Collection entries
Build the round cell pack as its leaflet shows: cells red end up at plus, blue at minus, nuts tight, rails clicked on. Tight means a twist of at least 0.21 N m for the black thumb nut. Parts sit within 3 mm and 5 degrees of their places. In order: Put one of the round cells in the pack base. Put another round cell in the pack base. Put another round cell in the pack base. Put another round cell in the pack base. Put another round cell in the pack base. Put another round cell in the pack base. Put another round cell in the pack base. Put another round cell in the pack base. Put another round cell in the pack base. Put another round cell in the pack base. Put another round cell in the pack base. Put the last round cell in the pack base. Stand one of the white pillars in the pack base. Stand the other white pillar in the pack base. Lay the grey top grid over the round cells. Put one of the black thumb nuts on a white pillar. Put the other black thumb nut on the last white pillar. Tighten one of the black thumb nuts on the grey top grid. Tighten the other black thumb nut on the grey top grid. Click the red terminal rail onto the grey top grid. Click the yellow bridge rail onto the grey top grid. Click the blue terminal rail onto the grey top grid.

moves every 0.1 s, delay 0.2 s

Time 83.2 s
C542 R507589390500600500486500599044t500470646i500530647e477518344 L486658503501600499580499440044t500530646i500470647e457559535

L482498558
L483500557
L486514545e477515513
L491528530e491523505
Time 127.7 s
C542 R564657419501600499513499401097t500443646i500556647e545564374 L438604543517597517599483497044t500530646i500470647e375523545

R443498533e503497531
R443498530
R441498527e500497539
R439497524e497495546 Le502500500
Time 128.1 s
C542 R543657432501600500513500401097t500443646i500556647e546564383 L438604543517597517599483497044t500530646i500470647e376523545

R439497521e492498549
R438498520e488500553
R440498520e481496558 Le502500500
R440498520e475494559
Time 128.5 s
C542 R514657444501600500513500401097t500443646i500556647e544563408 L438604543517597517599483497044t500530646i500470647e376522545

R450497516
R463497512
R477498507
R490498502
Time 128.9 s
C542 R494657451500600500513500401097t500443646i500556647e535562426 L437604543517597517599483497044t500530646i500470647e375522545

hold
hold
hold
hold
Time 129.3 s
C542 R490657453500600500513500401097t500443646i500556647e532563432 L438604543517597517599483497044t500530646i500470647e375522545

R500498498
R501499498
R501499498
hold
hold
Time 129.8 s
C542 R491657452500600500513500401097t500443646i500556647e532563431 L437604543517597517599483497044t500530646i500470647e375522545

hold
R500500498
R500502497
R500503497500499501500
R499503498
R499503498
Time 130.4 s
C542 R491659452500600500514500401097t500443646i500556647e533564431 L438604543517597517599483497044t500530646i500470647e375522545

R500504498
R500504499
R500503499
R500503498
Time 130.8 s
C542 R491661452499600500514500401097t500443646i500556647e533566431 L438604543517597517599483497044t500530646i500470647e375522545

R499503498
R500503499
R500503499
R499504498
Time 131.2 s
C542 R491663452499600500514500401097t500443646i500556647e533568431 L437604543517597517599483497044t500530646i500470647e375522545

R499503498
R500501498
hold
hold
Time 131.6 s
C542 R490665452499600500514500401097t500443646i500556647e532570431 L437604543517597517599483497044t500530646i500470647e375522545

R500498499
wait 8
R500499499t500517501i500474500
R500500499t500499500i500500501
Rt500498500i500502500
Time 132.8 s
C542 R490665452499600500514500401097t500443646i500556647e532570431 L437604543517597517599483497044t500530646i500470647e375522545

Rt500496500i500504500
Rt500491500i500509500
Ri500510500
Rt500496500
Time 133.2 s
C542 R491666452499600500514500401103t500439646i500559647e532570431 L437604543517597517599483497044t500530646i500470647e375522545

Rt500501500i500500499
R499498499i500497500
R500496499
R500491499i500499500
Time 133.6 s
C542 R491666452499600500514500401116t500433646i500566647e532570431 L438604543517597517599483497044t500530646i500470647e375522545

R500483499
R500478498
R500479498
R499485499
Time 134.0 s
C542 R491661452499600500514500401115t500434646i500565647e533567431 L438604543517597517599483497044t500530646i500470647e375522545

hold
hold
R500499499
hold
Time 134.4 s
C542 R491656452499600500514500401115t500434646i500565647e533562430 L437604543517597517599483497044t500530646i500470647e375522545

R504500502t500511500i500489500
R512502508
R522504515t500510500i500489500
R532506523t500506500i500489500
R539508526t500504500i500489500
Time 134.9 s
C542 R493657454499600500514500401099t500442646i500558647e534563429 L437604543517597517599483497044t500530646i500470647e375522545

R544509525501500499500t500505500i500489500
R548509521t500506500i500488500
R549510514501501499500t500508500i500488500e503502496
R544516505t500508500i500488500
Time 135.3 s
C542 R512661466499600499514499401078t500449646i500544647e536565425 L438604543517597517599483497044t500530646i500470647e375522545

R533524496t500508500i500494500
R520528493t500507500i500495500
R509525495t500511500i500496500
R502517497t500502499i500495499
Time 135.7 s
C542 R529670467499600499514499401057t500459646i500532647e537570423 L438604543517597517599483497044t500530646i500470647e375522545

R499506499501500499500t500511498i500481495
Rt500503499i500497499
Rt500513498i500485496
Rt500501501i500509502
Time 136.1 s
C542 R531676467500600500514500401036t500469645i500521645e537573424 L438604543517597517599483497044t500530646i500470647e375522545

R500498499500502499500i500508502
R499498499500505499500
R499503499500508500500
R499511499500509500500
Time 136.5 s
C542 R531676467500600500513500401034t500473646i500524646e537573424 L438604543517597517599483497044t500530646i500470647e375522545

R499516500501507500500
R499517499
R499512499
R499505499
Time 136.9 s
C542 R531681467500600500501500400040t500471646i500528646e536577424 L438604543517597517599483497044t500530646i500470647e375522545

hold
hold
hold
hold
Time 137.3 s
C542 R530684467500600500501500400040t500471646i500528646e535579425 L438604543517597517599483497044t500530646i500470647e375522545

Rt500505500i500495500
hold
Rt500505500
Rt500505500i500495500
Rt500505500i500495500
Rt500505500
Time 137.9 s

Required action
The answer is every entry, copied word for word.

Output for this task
Build the round cell pack as its leaflet shows: cells red end up at plus, blue at minus, nuts tight, rails clicked on. Tight means a twist of at least 0.21 N m for the black thumb nut. Parts sit within 3 mm and 5 degrees of their places. In order: Put one of the round cells in the pack base. Put another round cell in the pack base. Put another round cell in the pack base. Put another round cell in the pack base. Put another round cell in the pack base. Put another round cell in the pack base. Put another round cell in the pack base. Put another round cell in the pack base. Put another round cell in the pack base. Put another round cell in the pack base. Put another round cell in the pack base. Put the last round cell in the pack base. Stand one of the white pillars in the pack base. Stand the other white pillar in the pack base. Lay the grey top grid over the round cells. Put one of the black thumb nuts on a white pillar. Put the other black thumb nut on the last white pillar. Tighten one of the black thumb nuts on the grey top grid. Tighten the other black thumb nut on the grey top grid. Click the red terminal rail onto the grey top grid. Click the yellow bridge rail onto the grey top grid. Click the blue terminal rail onto the grey top grid.

moves every 0.1 s, delay 0.2 s

Time 83.2 s
C542 R507589390500600500486500599044t500470646i500530647e477518344 L486658503501600499580499440044t500530646i500470647e457559535

L482498558
L483500557
L486514545e477515513
L491528530e491523505
Time 127.7 s
C542 R564657419501600499513499401097t500443646i500556647e545564374 L438604543517597517599483497044t500530646i500470647e375523545

R443498533e503497531
R443498530
R441498527e500497539
R439497524e497495546 Le502500500
Time 128.1 s
C542 R543657432501600500513500401097t500443646i500556647e546564383 L438604543517597517599483497044t500530646i500470647e376523545

R439497521e492498549
R438498520e488500553
R440498520e481496558 Le502500500
R440498520e475494559
Time 128.5 s
C542 R514657444501600500513500401097t500443646i500556647e544563408 L438604543517597517599483497044t500530646i500470647e376522545

R450497516
R463497512
R477498507
R490498502
Time 128.9 s
C542 R494657451500600500513500401097t500443646i500556647e535562426 L437604543517597517599483497044t500530646i500470647e375522545

hold
hold
hold
hold
Time 129.3 s
C542 R490657453500600500513500401097t500443646i500556647e532563432 L438604543517597517599483497044t500530646i500470647e375522545

R500498498
R501499498
R501499498
hold
hold
Time 129.8 s
C542 R491657452500600500513500401097t500443646i500556647e532563431 L437604543517597517599483497044t500530646i500470647e375522545

hold
R500500498
R500502497
R500503497500499501500
R499503498
R499503498
Time 130.4 s
C542 R491659452500600500514500401097t500443646i500556647e533564431 L438604543517597517599483497044t500530646i500470647e375522545

R500504498
R500504499
R500503499
R500503498
Time 130.8 s
C542 R491661452499600500514500401097t500443646i500556647e533566431 L438604543517597517599483497044t500530646i500470647e375522545

R499503498
R500503499
R500503499
R499504498
Time 131.2 s
C542 R491663452499600500514500401097t500443646i500556647e533568431 L437604543517597517599483497044t500530646i500470647e375522545

R499503498
R500501498
hold
hold
Time 131.6 s
C542 R490665452499600500514500401097t500443646i500556647e532570431 L437604543517597517599483497044t500530646i500470647e375522545

R500498499
wait 8
R500499499t500517501i500474500
R500500499t500499500i500500501
Rt500498500i500502500
Time 132.8 s
C542 R490665452499600500514500401097t500443646i500556647e532570431 L437604543517597517599483497044t500530646i500470647e375522545

Rt500496500i500504500
Rt500491500i500509500
Ri500510500
Rt500496500
Time 133.2 s
C542 R491666452499600500514500401103t500439646i500559647e532570431 L437604543517597517599483497044t500530646i500470647e375522545

Rt500501500i500500499
R499498499i500497500
R500496499
R500491499i500499500
Time 133.6 s
C542 R491666452499600500514500401116t500433646i500566647e532570431 L438604543517597517599483497044t500530646i500470647e375522545

R500483499
R500478498
R500479498
R499485499
Time 134.0 s
C542 R491661452499600500514500401115t500434646i500565647e533567431 L438604543517597517599483497044t500530646i500470647e375522545

hold
hold
R500499499
hold
Time 134.4 s
C542 R491656452499600500514500401115t500434646i500565647e533562430 L437604543517597517599483497044t500530646i500470647e375522545

R504500502t500511500i500489500
R512502508
R522504515t500510500i500489500
R532506523t500506500i500489500
R539508526t500504500i500489500
Time 134.9 s
C542 R493657454499600500514500401099t500442646i500558647e534563429 L437604543517597517599483497044t500530646i500470647e375522545

R544509525501500499500t500505500i500489500
R548509521t500506500i500488500
R549510514501501499500t500508500i500488500e503502496
R544516505t500508500i500488500
Time 135.3 s
C542 R512661466499600499514499401078t500449646i500544647e536565425 L438604543517597517599483497044t500530646i500470647e375522545

R533524496t500508500i500494500
R520528493t500507500i500495500
R509525495t500511500i500496500
R502517497t500502499i500495499
Time 135.7 s
C542 R529670467499600499514499401057t500459646i500532647e537570423 L438604543517597517599483497044t500530646i500470647e375522545

R499506499501500499500t500511498i500481495
Rt500503499i500497499
Rt500513498i500485496
Rt500501501i500509502
Time 136.1 s
C542 R531676467500600500514500401036t500469645i500521645e537573424 L438604543517597517599483497044t500530646i500470647e375522545

R500498499500502499500i500508502
R499498499500505499500
R499503499500508500500
R499511499500509500500
Time 136.5 s
C542 R531676467500600500513500401034t500473646i500524646e537573424 L438604543517597517599483497044t500530646i500470647e375522545

R499516500501507500500
R499517499
R499512499
R499505499
Time 136.9 s
C542 R531681467500600500501500400040t500471646i500528646e536577424 L438604543517597517599483497044t500530646i500470647e375522545

hold
hold
hold
hold
Time 137.3 s
C542 R530684467500600500501500400040t500471646i500528646e535579425 L438604543517597517599483497044t500530646i500470647e375522545

Rt500505500i500495500
hold
Rt500505500
Rt500505500i500495500
Rt500505500i500495500
Rt500505500
Time 137.9 s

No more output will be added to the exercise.